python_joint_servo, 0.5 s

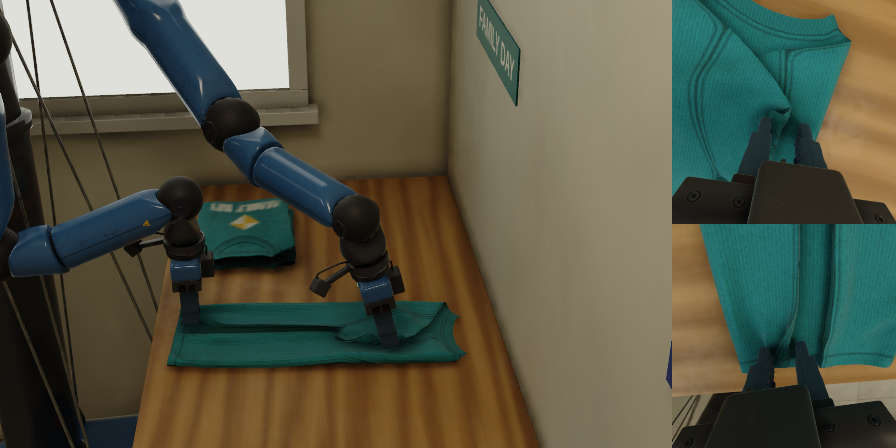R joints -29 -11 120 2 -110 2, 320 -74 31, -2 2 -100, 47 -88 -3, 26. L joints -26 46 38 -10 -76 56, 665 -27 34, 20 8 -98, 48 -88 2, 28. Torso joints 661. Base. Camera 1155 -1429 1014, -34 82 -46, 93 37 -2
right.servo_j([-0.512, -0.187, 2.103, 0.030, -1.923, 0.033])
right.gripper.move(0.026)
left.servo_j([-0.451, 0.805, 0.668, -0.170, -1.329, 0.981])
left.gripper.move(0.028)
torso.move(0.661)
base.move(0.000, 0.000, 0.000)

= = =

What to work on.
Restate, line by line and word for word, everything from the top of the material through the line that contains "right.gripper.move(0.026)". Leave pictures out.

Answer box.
python_joint_servo, 0.5 s

R joints -29 -11 120 2 -110 2, 320 -74 31, -2 2 -100, 47 -88 -3, 26. L joints -26 46 38 -10 -76 56, 665 -27 34, 20 8 -98, 48 -88 2, 28. Torso joints 661. Base. Camera 1155 -1429 1014, -34 82 -46, 93 37 -2
right.servo_j([-0.512, -0.187, 2.103, 0.030, -1.923, 0.033])
right.gripper.move(0.026)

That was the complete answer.